El sol joven de la tarde invernal da a la estancia una calidez tostada y tierna, tal vez, en consonancia con la voz de la mujer que desgrana el cuento a la niña. Una voz en la que ésta se aúpa para recorrer los mundos que página tras página se le van abriendo, como flores en una primavera eterna, cuyo final fuera siempre el principio.
Son mundos tan reales como el amor o como el deseo que la abuela muestra por transmitirle. Mundos, donde la bondad, la amistad, la solidaridad, la palabra, la emoción, la belleza existen, se materializan. A los protagonistas del cuento, les basta con desearlo, con hacer que éstas crezcan desde su interior. Ese es el mensaje que una generación con el alma curtida quiere dejar impreso en la otra. Esa es la lección siempre por aprender.
Ha sido en ese momento de comunión del que, en la corta distancia, me he sentido partícipe, cuando la imagen de la semilla que cae en tierra fértil se me ha hecho más patente: semilla para la esperanza. Y me pregunto cuántas personas lo hacen cada día, incluso, en situaciones mucho menos amables, de sufrimiento extremo, cuántas personas lo hacen para sacudirse la violencia que cotiza en bolsa. Una semilla para la esperanza.
Desde la madre o la abuela palestina que busca la ternura de un cuento entre los escombros, porque en ellos se encuentra el niño o la niña a la que le robaron lo sueños.
Desde el docente que, con su convicción y su profesionalidad intenta transmitir unos valores y una indignación crítica con todo el mal que hoy nos acorrala.
Desde el sanitario que divide su tiempo entre la atención a sus pacientes y la lucha colectiva en defensa de una sanidad pública.
Desde el activista que entrega parte de su tiempo y su vida en la lucha por una vivienda digna, o por la acogida al inmigrante.
Desde el artista, bendecido con el don de la creación, que, manchado de barro, la pone al servicio de esa lucha, la que siempre nos hará dignos, quiero decir, humanos…
Semillas para la esperanza que, más pronto que tarde, darán luz en este nuevo medievo que nos asola, que quiere convertirnos en tierra baldía.

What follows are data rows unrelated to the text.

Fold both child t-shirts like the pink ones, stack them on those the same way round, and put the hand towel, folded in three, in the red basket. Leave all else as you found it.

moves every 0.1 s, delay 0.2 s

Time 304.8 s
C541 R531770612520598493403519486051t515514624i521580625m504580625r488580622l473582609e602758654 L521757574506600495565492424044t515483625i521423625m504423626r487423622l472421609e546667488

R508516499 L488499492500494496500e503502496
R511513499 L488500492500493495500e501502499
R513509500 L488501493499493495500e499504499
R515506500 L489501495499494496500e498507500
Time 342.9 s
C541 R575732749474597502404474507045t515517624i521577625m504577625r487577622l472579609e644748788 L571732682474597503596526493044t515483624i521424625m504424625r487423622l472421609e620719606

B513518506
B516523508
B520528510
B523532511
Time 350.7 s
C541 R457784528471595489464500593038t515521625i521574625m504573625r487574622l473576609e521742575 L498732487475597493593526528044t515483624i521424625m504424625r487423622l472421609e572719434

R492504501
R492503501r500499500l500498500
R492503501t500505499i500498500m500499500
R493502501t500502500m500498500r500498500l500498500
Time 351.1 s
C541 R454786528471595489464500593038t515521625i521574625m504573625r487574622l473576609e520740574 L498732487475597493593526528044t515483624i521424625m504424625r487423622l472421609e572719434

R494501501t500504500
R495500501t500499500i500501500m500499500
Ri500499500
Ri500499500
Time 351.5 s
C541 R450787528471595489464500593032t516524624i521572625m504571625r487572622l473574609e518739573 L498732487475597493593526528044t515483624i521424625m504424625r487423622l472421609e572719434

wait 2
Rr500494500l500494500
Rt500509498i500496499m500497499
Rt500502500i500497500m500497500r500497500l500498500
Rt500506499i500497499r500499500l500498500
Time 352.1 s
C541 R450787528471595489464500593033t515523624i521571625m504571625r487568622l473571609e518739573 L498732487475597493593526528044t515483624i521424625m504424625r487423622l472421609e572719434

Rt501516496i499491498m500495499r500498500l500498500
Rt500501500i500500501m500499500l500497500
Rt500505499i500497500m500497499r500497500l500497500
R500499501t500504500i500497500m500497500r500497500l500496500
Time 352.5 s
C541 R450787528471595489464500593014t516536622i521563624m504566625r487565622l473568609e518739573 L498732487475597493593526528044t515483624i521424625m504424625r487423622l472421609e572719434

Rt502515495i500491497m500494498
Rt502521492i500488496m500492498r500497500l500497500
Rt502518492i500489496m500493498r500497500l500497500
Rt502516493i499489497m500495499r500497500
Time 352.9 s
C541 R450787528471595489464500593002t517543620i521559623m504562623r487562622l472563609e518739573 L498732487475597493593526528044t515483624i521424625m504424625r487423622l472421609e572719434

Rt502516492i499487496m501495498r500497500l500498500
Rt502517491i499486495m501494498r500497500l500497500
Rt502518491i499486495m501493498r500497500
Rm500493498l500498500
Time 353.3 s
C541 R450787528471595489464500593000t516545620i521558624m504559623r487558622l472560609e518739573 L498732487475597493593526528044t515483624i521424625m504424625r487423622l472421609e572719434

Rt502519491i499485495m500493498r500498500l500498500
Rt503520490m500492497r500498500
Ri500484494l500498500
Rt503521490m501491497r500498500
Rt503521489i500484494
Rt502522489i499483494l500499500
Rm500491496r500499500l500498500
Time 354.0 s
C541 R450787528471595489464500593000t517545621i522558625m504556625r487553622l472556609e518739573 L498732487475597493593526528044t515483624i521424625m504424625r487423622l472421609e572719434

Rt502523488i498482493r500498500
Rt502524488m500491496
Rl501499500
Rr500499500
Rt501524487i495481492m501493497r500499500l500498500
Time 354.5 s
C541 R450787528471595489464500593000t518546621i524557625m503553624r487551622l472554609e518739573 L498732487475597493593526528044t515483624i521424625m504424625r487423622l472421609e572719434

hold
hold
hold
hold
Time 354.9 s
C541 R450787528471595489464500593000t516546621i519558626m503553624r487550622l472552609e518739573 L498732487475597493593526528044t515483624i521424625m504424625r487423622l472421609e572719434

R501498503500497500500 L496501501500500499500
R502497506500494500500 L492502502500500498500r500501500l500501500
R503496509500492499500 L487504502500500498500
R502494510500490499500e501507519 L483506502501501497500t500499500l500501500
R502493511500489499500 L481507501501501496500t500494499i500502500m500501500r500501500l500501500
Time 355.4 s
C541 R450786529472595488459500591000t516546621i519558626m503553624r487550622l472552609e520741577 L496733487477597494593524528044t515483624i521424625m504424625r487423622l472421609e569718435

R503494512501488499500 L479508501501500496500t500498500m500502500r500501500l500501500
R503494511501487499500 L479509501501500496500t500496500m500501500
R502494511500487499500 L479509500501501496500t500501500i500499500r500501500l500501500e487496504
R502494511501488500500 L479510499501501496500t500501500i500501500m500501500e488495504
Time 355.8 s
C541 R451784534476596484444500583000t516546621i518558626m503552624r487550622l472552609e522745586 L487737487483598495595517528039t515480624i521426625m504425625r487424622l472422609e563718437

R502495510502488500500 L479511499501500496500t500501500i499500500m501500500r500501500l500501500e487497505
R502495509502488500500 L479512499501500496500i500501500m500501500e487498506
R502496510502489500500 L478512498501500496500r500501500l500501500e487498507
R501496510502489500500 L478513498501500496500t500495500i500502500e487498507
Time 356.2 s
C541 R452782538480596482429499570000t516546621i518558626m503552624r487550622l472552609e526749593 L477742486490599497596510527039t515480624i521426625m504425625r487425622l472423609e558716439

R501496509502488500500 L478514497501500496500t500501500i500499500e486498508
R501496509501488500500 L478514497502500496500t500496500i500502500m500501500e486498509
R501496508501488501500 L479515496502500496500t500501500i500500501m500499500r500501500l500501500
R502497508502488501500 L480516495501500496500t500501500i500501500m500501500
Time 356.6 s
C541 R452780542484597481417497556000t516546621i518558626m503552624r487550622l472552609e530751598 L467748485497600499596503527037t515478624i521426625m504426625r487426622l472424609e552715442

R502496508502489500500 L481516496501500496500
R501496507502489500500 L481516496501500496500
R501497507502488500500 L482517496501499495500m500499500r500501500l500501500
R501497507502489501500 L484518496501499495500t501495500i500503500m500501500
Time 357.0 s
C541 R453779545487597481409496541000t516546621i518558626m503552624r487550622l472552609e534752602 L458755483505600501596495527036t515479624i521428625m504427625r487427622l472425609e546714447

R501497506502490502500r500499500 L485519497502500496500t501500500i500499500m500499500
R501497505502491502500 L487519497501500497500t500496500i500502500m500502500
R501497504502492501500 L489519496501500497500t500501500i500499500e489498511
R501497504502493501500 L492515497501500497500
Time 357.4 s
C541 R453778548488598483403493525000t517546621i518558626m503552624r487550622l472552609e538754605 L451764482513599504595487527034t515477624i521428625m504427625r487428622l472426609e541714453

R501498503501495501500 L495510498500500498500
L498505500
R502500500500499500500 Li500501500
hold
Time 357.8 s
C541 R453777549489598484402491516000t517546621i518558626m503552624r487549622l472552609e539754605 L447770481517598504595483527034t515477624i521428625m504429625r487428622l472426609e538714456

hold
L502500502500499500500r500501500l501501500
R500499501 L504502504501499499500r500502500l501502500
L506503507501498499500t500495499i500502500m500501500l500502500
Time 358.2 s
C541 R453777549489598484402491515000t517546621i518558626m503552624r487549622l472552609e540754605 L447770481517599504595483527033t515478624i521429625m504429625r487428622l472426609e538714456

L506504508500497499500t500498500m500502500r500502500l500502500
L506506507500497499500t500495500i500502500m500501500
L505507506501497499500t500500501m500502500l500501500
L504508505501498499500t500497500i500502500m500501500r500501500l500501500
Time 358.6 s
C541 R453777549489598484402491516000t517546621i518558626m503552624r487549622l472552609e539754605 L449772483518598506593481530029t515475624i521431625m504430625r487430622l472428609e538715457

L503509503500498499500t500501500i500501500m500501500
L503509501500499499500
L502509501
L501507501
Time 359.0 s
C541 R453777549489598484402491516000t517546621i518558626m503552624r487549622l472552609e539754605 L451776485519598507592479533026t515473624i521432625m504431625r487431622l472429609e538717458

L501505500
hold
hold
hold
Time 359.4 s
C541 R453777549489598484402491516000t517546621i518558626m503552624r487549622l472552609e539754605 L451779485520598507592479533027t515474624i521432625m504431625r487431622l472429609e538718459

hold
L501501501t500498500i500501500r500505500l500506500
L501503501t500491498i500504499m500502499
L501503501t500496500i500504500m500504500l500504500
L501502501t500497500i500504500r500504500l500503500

La abuela ha cerrado las tapas del libro mientras la nieta ha quedado en su regazo con la mirada perdida en ese mundo que la voz del amor y la belleza le ha dibujado. Lo graba en la memoria de su corazón, como si fuese capaz de entender que habrá un mañana en el que alguien querrá arrebatárselo. Entonces, ella, como su abuela ahora, echará mano de su legado y volverá a plantar semillas, semillas para la esperanza.
Juan Jurado.
Gracias Juan, porque, con tus escritos, despiertas sentimientos algo dormidos que el tiempo va dejando en reposo, por la decepción constante que provoca en nosotros un mundo algo perdido. Un besazo. (Nota a pie de página: en algún momento me ha recordado a Luisa leyendo esos cuentos a sus nietos. Creo que, en casi todo lo que escribes, la tienes presente).